The difference from the top of the table down to the middle of the pack was sizeable, and that separation gave the spring recap its edge. DEEZ NUTS, BagStreet Boys, Fairways, and Air Mail all had strong seasons, but none could close the gap enough to make the title race feel uncertain. Instead, the chase pack served as the proof that Splash Bros. were operating on another level.

That matters in a format like this because records are built slowly. A 24-4 team has had an excellent season by almost any league standard, and 23-5 or 22-6 would usually put a team in contention. Here, those records still sat in the shadow of 28-0, which is exactly what gives the spring its narrative weight.

Why the recap was bigger than the standings

What separates this season recap from a routine results post is how much of the league’s personality it preserves. The update page does not stop at scores and records. It also leans into the human texture that makes local cornhole matter, including the Baggin Dragons family storyline, the three pugs, and even the team that never showed.

Those details are not decoration. They are part of the league’s identity, and they help explain why a spring recap can feel like a season-long chronicle instead of a simple champion announcement. In Mays Landing, the league is documenting the personalities around the boards as carefully as the bags landing on them.

That is a meaningful shift in how cornhole is covered. Leagues are starting to frame regular seasons the way other sports track a title chase, and Mays Landing’s spring gives that approach a convincing example. The perfect record mattered, but so did the rest of the cast, because a league only becomes memorable when the season carries enough detail to remember everyone in it.

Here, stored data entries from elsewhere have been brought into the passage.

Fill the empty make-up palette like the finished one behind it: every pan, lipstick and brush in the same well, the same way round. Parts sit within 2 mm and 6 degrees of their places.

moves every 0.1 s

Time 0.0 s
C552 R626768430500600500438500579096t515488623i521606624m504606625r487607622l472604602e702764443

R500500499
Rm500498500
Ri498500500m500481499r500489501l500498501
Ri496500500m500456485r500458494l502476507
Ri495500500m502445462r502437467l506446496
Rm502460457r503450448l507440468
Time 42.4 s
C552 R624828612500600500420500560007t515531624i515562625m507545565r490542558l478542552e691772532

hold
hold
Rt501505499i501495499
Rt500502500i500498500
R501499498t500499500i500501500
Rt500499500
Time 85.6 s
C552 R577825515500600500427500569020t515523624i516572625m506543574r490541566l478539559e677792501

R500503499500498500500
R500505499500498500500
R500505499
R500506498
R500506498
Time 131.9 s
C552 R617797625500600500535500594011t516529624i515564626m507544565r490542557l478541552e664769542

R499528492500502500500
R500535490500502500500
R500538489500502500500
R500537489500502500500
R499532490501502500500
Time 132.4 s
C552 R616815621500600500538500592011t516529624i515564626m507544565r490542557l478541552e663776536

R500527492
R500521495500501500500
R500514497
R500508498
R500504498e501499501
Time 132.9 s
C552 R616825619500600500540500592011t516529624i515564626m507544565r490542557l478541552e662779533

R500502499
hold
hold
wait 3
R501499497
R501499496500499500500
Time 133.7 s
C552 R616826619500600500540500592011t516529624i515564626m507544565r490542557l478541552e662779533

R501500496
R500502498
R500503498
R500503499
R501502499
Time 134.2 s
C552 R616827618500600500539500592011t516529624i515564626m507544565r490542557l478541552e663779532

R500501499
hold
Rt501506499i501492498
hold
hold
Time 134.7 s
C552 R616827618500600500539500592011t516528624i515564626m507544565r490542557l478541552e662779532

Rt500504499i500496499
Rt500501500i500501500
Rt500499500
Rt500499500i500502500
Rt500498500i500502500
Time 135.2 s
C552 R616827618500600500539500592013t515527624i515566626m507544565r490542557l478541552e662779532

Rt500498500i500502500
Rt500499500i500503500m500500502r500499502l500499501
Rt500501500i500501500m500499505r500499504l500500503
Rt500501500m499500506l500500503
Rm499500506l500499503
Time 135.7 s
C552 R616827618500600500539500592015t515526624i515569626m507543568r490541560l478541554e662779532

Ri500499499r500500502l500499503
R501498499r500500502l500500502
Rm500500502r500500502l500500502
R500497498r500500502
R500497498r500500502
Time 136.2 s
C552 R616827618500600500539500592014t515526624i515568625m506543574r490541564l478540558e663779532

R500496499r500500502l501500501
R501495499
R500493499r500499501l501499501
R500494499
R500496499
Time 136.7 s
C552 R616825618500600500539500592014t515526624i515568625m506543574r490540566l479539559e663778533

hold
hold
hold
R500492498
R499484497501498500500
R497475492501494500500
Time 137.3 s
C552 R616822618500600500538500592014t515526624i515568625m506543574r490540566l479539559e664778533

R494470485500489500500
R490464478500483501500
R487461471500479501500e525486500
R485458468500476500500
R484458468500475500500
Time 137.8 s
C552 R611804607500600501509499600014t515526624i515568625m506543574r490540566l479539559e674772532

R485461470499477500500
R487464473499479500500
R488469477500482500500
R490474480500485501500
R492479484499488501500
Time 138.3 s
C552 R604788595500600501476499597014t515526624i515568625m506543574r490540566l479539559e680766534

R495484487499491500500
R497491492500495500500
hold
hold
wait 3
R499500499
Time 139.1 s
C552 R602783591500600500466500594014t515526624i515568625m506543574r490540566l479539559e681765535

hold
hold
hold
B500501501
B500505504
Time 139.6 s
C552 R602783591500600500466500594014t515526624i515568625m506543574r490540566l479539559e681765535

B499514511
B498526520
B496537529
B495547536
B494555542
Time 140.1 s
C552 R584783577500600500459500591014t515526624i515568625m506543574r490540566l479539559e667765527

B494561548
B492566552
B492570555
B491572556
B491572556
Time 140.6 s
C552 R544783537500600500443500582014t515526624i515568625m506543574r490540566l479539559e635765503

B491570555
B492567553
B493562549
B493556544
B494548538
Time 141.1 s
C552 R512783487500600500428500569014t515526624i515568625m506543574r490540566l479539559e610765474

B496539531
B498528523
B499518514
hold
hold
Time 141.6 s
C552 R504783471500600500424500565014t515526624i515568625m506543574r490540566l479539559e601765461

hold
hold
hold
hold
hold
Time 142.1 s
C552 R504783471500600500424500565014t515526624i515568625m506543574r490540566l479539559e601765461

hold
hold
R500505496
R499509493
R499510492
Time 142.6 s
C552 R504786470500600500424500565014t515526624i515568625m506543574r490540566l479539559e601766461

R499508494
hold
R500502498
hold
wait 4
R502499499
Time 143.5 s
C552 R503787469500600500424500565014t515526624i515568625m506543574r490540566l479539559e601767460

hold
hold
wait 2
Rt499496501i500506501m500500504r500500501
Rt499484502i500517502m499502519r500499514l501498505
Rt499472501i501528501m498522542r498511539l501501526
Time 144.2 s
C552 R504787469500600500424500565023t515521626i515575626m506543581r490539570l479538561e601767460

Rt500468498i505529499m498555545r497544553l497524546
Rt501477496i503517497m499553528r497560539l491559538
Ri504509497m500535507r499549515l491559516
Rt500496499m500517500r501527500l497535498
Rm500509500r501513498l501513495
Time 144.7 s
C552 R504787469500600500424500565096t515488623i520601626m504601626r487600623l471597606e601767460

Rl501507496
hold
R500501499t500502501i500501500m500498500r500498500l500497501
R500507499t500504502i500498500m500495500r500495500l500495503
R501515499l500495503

What the spring schedule says about the league

The home page adds another layer to the picture. This was a 21-plus league, played in a two-person team format, and it ran a long spring schedule that stretched through late May before the summer league opened for signups. That structure explains why the unbeaten run means so much: this was a season that asked for repeated execution, not a single burst of form.

The format also helps clarify why chemistry mattered so much. A two-person setup leaves little room to hide, which means every missed bag and every clutch finish is magnified across the season. Over a schedule that long, the best teams rise because they can repeat the same shots and the same communication under pressure, and Splash Bros. did that better than anyone else.

The 21-plus setting gave the league its adult rec-league feel, but the format is what gave it its competitive edge. A long spring, a steady weekly rhythm, and a field of 23 teams created the right environment for a true season story. By the end, the unbeaten record read like the natural conclusion of all that structure.

The new benchmark in Mays Landing

This is the kind of season that changes what comes next. Splash Bros.’ 28-0 run now stands as the number every future Mays Landing team will measure itself against, not just because it ended with a title, but because it was sustained across the full nine-week spring schedule. That is the standard now: stay perfect, stay healthy, stay locked in from the opener through the final week.

For the league, the bigger win may be that the recap captured both sides of the sport at once. It gave the perfect team its due, but it also kept the family stories, the pets, the no-shows, and the supporting cast in the frame. That is what turns a good local league into something that feels permanent.

Splash Bros. supplied the cleanest possible ending, but Mays Landing supplied the context that made it matter. A 28-0 season is rare anywhere. In this league, after nine weeks, 23 teams, and a spring full of side stories, it now defines the bar for everybody else.

This article was produced by Prism’s automated news system from verified source data, official records, and press releases, then run through automated quality and moderation checks before publishing. The system is built and supervised by the people who set the standards it runs under. Read our full AI policy.